Robert Gabriel Mugabe est un chef d’Etat au ton tranchant qui véhicule, en Occident, une image souvent caricaturale. Mais en réalité, essayer de cerner cet homme de 89 ans est une tâche quasiment impossible.
Il accorde rarement des interviews, ne donne presque jamais de conférence de presse. Ses discours publics sont grandiloquents mais offrent peu d’informations intéressantes. Son parti, le ZANU-PF, est né sous la terreur de l’ancien Etat policier de Rhodésie et a conservé beaucoup de sa discipline révolutionnaire. Le linge sale n’est pas souvent lavé en public.

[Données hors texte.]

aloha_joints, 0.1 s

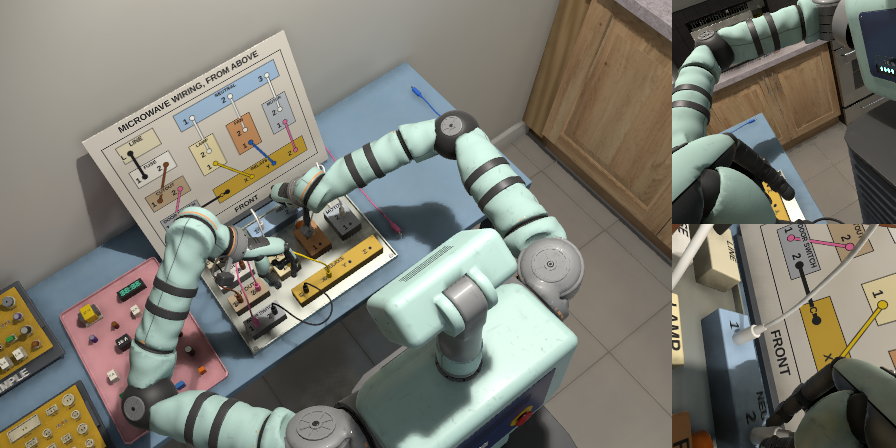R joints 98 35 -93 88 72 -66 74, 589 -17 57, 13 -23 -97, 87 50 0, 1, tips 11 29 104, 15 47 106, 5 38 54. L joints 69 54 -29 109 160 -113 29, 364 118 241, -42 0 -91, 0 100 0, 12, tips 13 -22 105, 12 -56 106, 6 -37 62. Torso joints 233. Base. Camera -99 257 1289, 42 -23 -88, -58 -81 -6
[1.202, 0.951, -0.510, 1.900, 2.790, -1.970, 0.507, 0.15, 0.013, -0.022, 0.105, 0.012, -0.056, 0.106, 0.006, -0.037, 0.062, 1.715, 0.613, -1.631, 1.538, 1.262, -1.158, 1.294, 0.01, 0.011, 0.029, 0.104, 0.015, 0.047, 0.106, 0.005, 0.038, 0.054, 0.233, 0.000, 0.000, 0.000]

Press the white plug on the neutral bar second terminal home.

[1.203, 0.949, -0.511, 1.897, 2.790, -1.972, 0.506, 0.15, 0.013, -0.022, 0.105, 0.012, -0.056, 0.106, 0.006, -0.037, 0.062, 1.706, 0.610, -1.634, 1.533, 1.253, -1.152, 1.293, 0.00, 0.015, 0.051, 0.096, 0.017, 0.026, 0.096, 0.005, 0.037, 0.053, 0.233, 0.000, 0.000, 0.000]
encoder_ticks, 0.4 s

Depuis sa première investiture en tant que Premier ministre en 1980, Mugabe hésite entre prêcher la réconciliation ethnique et inciter à la haine raciale. Pendant ses premières années au pouvoir, il a épousé la cause de Joshua Nkomo, un charismatique dirigeant de l’ethnie Ndebele, avant de l’accuser de trahison et de lancer une opération militaire contre la région de cette ethnie qui fit environ 20.000 morts. Il a été un ardent marxiste et un fervent catholique. Mais pour avoir survécu plus de trois décennies au pouvoir en Afrique, il est forcément plus impitoyable et plus pragmatique que tout ce que ses discours à l’emporte-pièce peuvent faire croire.

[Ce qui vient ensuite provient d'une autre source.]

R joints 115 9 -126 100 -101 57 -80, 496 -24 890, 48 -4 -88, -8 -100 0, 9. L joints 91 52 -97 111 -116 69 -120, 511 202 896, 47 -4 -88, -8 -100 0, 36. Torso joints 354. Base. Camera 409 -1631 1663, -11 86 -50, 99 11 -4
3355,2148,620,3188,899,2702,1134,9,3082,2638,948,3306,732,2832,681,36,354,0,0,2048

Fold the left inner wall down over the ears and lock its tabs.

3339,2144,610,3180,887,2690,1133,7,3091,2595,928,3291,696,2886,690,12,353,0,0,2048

Il a promis de saisir tous les avoirs étrangers, mais il a pris soin de laisser les actifs les plus stratégiques dans les mines et dans les banques aux mains de non-zimbabwéens. Sa politique consistant à exproprier les fermiers blancs était autant motivée par l’idéologie que par la nécessité de calmer les vétérans de la guerre d’indépendance furieux de voir l’Etat se servir allègrement dans leur fonds de pension.
Que Robert Mugabe prête serment sur la «Maxwell Leadership Bible» constitue un rare indice pour comprendre la façon dont prend ses décisions cet homme qui, sous un vernis d’élections et d’indépendance judiciaire, exerce un pouvoir absolu sur le Zimbabwe.
Aux Etats-Unis aussi, tous les quatre ans, pendant la cérémonie d’investiture du président nouvellement élu, les observateurs s’intéressent de près au type de Bible sur lequel ce dernier prête serment. Le choix du président peut en dire long sur les idéaux qui l’habitent, et sur la façon dont il va gouverner le pays. Barack Obama, par exemple, a juré fidélité à la constitution sur la Bible utilisée par son lointain prédécesseur Abraham Lincoln, l’homme qui abolit l’esclavage et mit fin à la sanglante guerre de sécession. Tout un symbole pour le premier président noir de l’histoire des Etats-Unis.
Ruée sur Google
Malheureusement, les conclusions que l’on peut tirer du fait que Mugabe ait prêté serment sur un guide qui affirme offrir «les leçons de la parole de Dieu appliquées au leadership» sont beaucoup moins claires.
En voyant Mugabe brandir la «Maxwell Leadership Bible», journalistes, observateurs politiques et espions se sont précipités sur Google pour essayer de comprendre ce que cela pouvait bien signifier.
A mon avis, quelques unes des maximes de Maxwell peuvent venir au secours d’un chef d’Etat à la tête d’un pays ruiné par la crise économique et qui voit les candidats à sa succession se bousculer au portillon. Par exemple, Maxwell écrit que «Dieu lui-même nous appelle au leadership». Ce qui peut aider à expliquer, peut-être, l’insatiable goût pour le pouvoir du vieux président…
Andrew Beatty est l'adjoint du directeur du bureau de l'AFP à Johannesburg, qui couvre toute l'Afrique australe.